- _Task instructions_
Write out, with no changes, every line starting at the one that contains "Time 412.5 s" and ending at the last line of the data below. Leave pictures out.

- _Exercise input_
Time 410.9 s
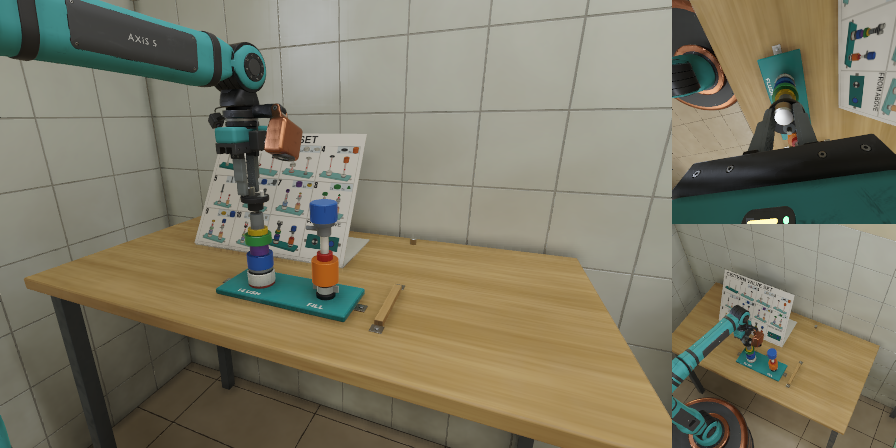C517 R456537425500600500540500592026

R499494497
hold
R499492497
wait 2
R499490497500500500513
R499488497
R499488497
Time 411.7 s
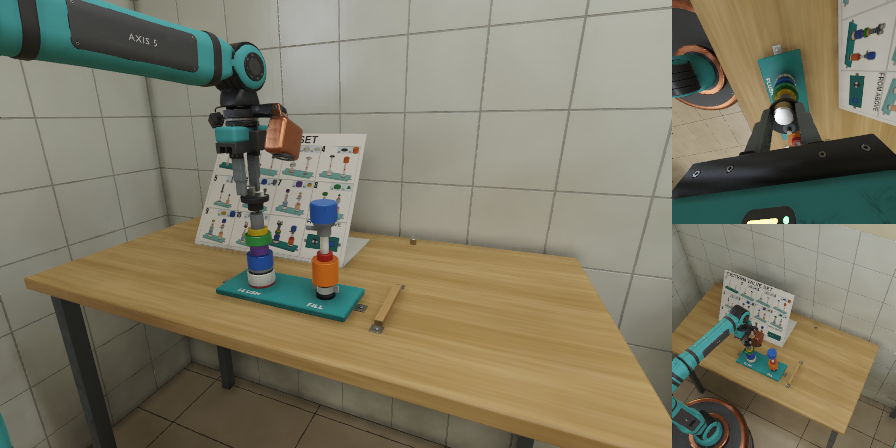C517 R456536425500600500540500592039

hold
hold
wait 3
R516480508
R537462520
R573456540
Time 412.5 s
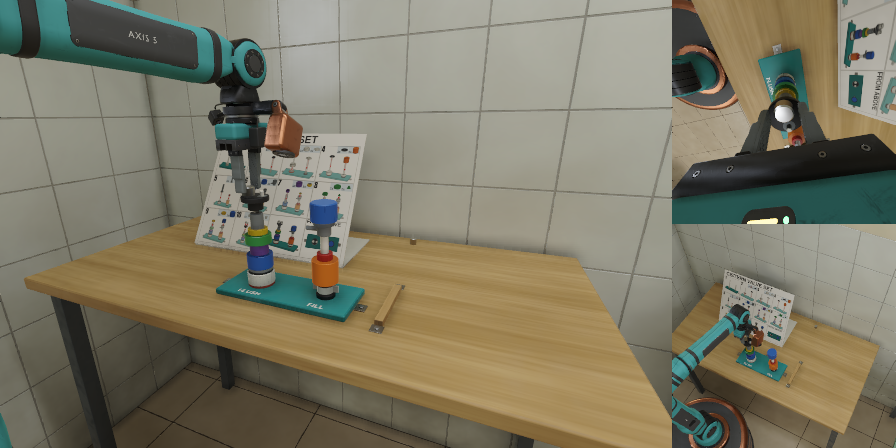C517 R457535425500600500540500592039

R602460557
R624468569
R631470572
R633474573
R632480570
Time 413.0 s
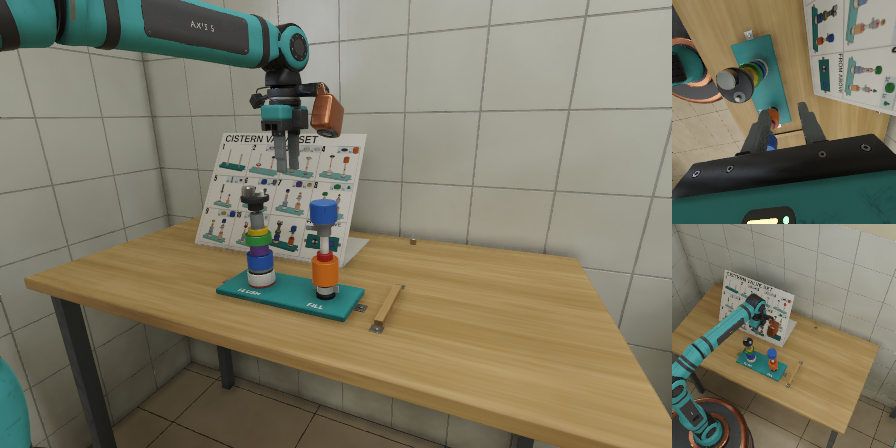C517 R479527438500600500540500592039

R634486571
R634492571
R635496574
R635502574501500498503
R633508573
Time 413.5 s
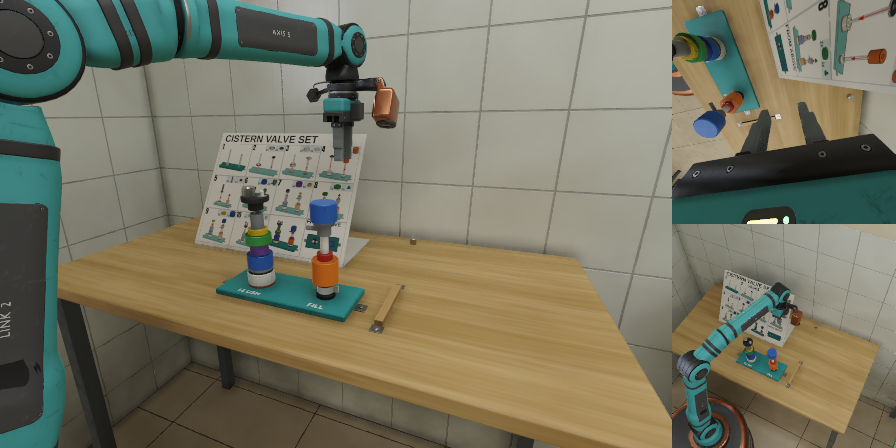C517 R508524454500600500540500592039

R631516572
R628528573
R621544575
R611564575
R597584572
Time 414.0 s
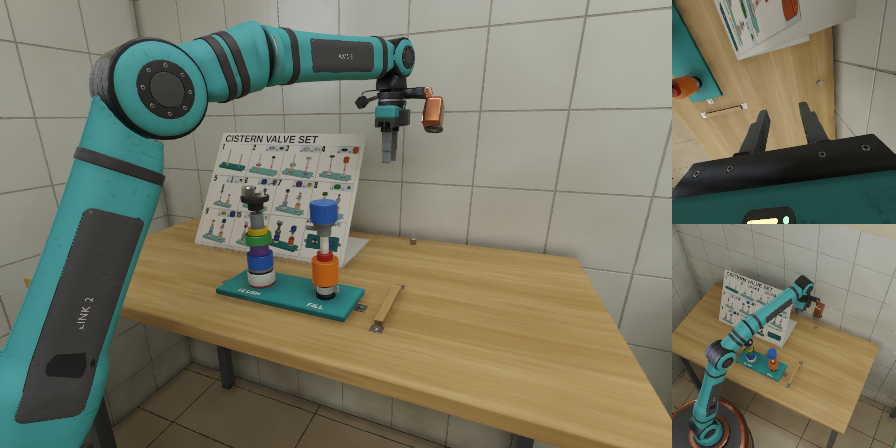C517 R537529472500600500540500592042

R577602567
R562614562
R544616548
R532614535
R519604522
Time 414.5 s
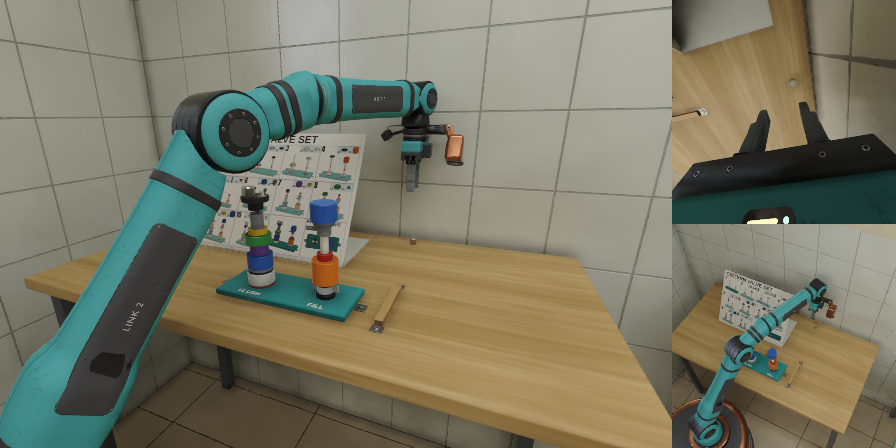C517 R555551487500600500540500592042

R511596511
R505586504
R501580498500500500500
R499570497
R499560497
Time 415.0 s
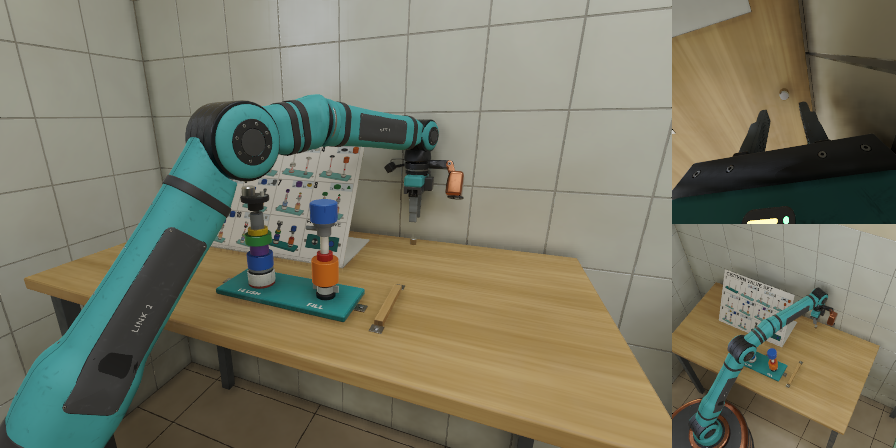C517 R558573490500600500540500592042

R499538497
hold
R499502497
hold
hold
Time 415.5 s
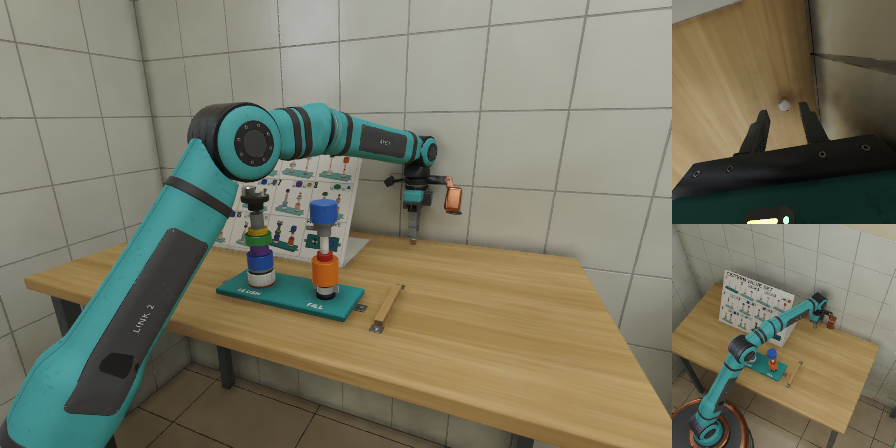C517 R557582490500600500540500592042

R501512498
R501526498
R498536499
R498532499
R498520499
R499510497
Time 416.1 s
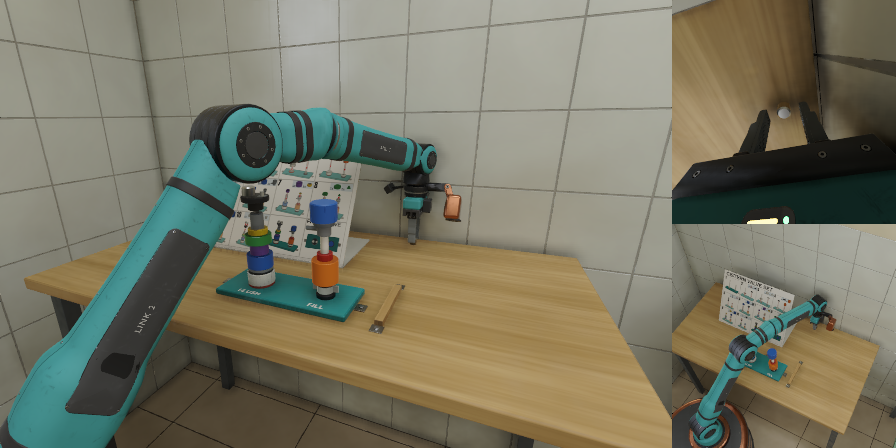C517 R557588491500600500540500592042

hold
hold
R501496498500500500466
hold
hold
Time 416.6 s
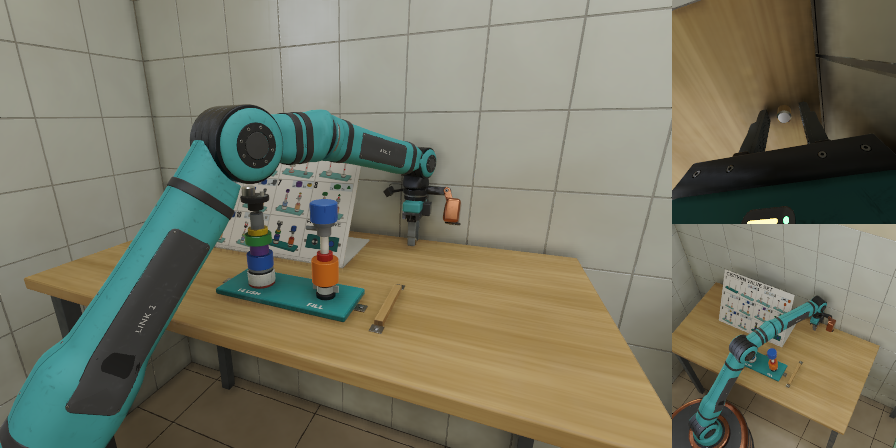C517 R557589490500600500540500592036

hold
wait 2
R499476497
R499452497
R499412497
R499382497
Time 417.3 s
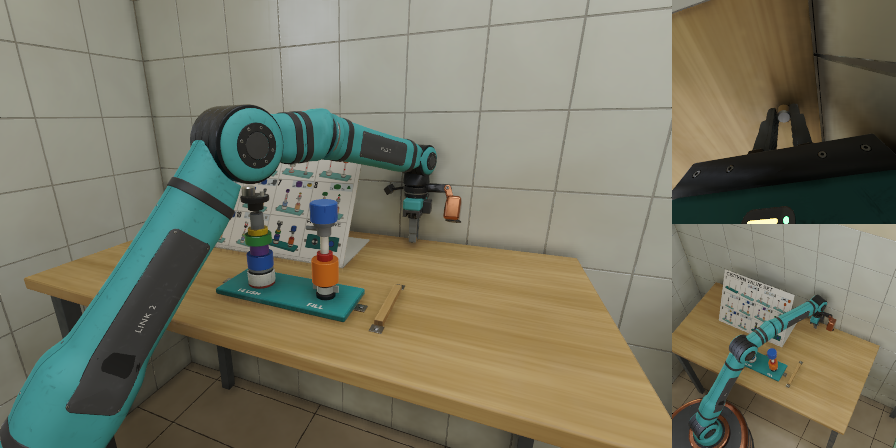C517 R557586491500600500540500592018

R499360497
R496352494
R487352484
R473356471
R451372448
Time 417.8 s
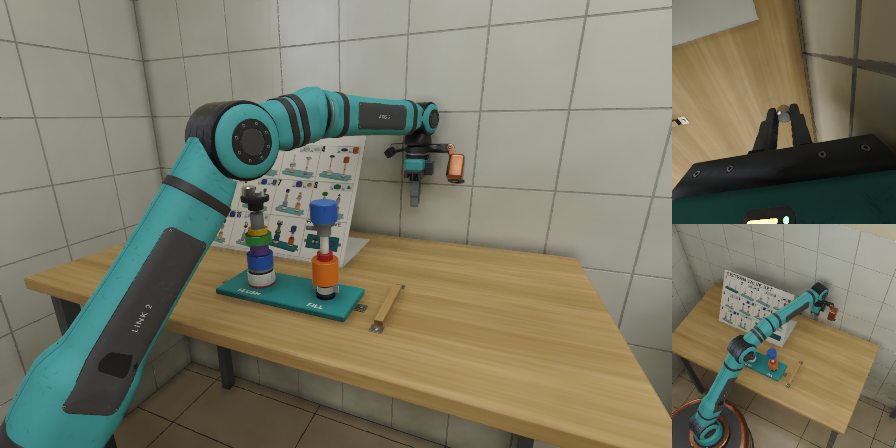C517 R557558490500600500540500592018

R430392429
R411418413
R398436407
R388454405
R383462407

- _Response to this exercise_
Time 412.5 s
C517 R457535425500600500540500592039

R602460557
R624468569
R631470572
R633474573
R632480570
Time 413.0 s
C517 R479527438500600500540500592039

R634486571
R634492571
R635496574
R635502574501500498503
R633508573
Time 413.5 s
C517 R508524454500600500540500592039

R631516572
R628528573
R621544575
R611564575
R597584572
Time 414.0 s
C517 R537529472500600500540500592042

R577602567
R562614562
R544616548
R532614535
R519604522
Time 414.5 s
C517 R555551487500600500540500592042

R511596511
R505586504
R501580498500500500500
R499570497
R499560497
Time 415.0 s
C517 R558573490500600500540500592042

R499538497
hold
R499502497
hold
hold
Time 415.5 s
C517 R557582490500600500540500592042

R501512498
R501526498
R498536499
R498532499
R498520499
R499510497
Time 416.1 s
C517 R557588491500600500540500592042

hold
hold
R501496498500500500466
hold
hold
Time 416.6 s
C517 R557589490500600500540500592036

hold
wait 2
R499476497
R499452497
R499412497
R499382497
Time 417.3 s
C517 R557586491500600500540500592018

R499360497
R496352494
R487352484
R473356471
R451372448
Time 417.8 s
C517 R557558490500600500540500592018

R430392429
R411418413
R398436407
R388454405
R383462407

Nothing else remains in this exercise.